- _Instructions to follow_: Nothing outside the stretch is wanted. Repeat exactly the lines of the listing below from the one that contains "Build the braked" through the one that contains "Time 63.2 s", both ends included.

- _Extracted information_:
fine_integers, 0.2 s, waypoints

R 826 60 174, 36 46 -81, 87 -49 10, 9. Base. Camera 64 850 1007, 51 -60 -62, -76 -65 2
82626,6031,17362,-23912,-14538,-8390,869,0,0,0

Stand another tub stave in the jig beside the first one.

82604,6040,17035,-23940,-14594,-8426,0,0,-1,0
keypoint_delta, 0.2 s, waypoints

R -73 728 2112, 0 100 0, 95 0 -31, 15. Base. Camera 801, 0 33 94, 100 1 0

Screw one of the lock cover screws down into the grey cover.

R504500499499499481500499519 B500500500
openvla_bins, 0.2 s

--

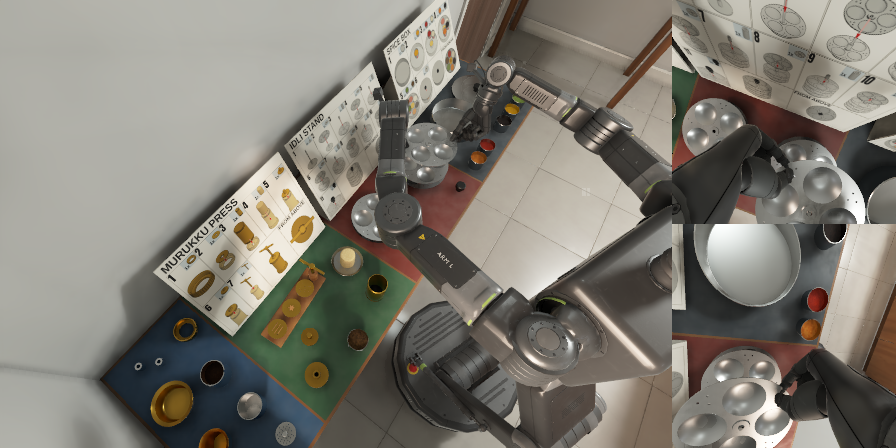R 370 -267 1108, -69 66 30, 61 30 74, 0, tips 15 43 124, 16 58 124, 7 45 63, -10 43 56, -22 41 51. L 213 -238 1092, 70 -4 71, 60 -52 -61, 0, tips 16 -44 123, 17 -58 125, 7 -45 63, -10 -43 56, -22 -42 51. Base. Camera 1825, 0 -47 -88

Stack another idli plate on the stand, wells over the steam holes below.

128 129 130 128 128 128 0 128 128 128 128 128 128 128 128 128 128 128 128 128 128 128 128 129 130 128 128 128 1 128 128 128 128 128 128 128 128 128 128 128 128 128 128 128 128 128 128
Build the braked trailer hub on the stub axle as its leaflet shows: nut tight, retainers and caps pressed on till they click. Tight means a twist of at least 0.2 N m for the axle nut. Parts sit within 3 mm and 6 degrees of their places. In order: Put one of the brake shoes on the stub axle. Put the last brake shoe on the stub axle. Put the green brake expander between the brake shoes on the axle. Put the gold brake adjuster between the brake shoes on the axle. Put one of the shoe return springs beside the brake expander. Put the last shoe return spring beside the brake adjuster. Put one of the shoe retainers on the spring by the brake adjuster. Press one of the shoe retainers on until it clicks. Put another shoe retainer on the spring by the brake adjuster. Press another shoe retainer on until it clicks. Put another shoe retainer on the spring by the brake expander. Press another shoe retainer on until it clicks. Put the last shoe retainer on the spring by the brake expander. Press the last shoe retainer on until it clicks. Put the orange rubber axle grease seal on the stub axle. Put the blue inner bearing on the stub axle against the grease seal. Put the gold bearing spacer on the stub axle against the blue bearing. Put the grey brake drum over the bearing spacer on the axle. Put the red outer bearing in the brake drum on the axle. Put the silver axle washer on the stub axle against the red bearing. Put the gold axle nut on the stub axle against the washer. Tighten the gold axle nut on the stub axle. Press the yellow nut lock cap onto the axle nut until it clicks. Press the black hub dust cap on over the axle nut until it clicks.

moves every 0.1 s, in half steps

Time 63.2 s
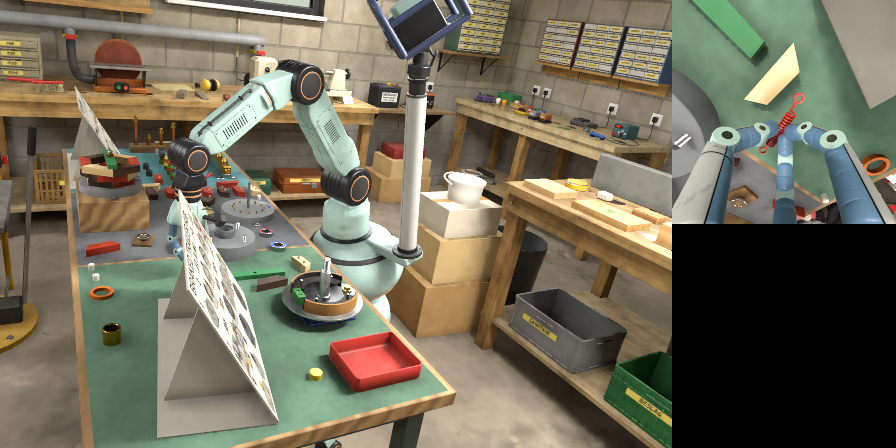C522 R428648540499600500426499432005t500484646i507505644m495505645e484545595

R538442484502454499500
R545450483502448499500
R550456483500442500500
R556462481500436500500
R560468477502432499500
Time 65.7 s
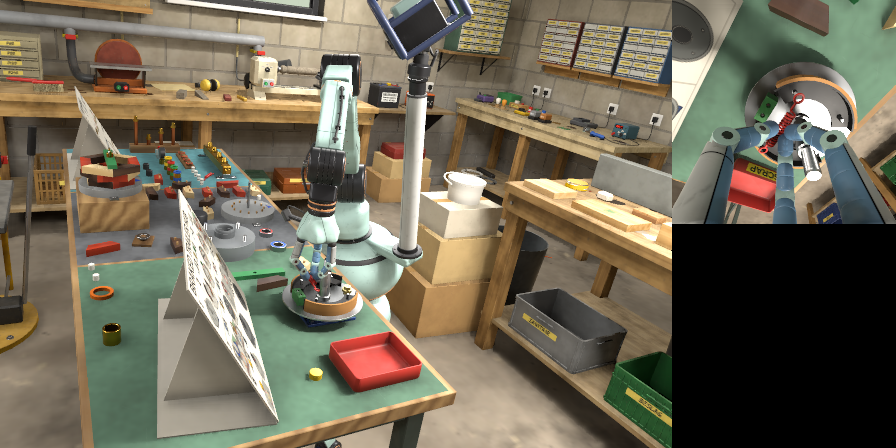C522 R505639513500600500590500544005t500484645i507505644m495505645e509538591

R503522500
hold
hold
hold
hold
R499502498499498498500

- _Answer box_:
Build the braked trailer hub on the stub axle as its leaflet shows: nut tight, retainers and caps pressed on till they click. Tight means a twist of at least 0.2 N m for the axle nut. Parts sit within 3 mm and 6 degrees of their places. In order: Put one of the brake shoes on the stub axle. Put the last brake shoe on the stub axle. Put the green brake expander between the brake shoes on the axle. Put the gold brake adjuster between the brake shoes on the axle. Put one of the shoe return springs beside the brake expander. Put the last shoe return spring beside the brake adjuster. Put one of the shoe retainers on the spring by the brake adjuster. Press one of the shoe retainers on until it clicks. Put another shoe retainer on the spring by the brake adjuster. Press another shoe retainer on until it clicks. Put another shoe retainer on the spring by the brake expander. Press another shoe retainer on until it clicks. Put the last shoe retainer on the spring by the brake expander. Press the last shoe retainer on until it clicks. Put the orange rubber axle grease seal on the stub axle. Put the blue inner bearing on the stub axle against the grease seal. Put the gold bearing spacer on the stub axle against the blue bearing. Put the grey brake drum over the bearing spacer on the axle. Put the red outer bearing in the brake drum on the axle. Put the silver axle washer on the stub axle against the red bearing. Put the gold axle nut on the stub axle against the washer. Tighten the gold axle nut on the stub axle. Press the yellow nut lock cap onto the axle nut until it clicks. Press the black hub dust cap on over the axle nut until it clicks.

moves every 0.1 s, in half steps

Time 63.2 s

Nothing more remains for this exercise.